The movement called last week for a new phase of protests and civil disobedience, inviting all Malian people to join the call for the president’s resignation. The concerned MPs, for their part, have rejected the request from the region and insists on retaining their seats in Parliament. In other words, the crisis in the country is complete. No-one seems to know the way out.

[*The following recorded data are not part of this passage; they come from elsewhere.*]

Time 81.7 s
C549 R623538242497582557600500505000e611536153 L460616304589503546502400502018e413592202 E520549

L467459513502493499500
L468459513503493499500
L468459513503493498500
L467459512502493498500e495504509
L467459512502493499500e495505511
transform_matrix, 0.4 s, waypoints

The leaders of the region have every reason to be concerned, both about the risk of spill-over into neighbouring countries and further deterioration of the security situation in the region, weakening the fight against terrorism. Terrorist networks can now take advantage of the situation, as they did last time in 2012. Terrorism breeds on countries with weak states and large contested peripheries, countries affected by destabilization and risk of disintegration. They know how to exploit political chaos. Unfortunately, the spill-over into Burkina Faso and Niger is already happening.

The Sahel has been in an escalating crisis since 2013. A triple whammy of terrorism, COVID-19 and political tensions can now push the region over the brink. It may have dramatic consequences. This fall, there are presidential elections in Burkina Faso, Niger, and Chad, among others. With COVID-19, there is concern about how elections can be credibly and fairly conducted and the risk that they may become contested, escalating political tensions. These are fragile countries, and the political fall-out can be serious. More political crises may be on the way. The Sahel is at a crossroads. And Mali is at the heart of it all. It is a test case for the region and the international community.

Mali’s crisis is not resolved through short visits by high level delegations, however, followed by superficial compromises. At best they provide immediate band-aid. But such aid never lasts. The wounds are deeper. The region and concerned international interlocutors would do wisely in investing serious time and effort in going to the root causes and addressing what in fact is a multifaceted and utterly complex crisis. It is deep, it is difficult, and it will take time. Nevertheless, such an effort will have a greater chance of success. And progress will impact positively on the Sahel overall. Indeed, if such an effort were made there is more hope that the Flamme de la Paix in Timbuktu again would signify the promise of peace, both for Mali and for the Sahel.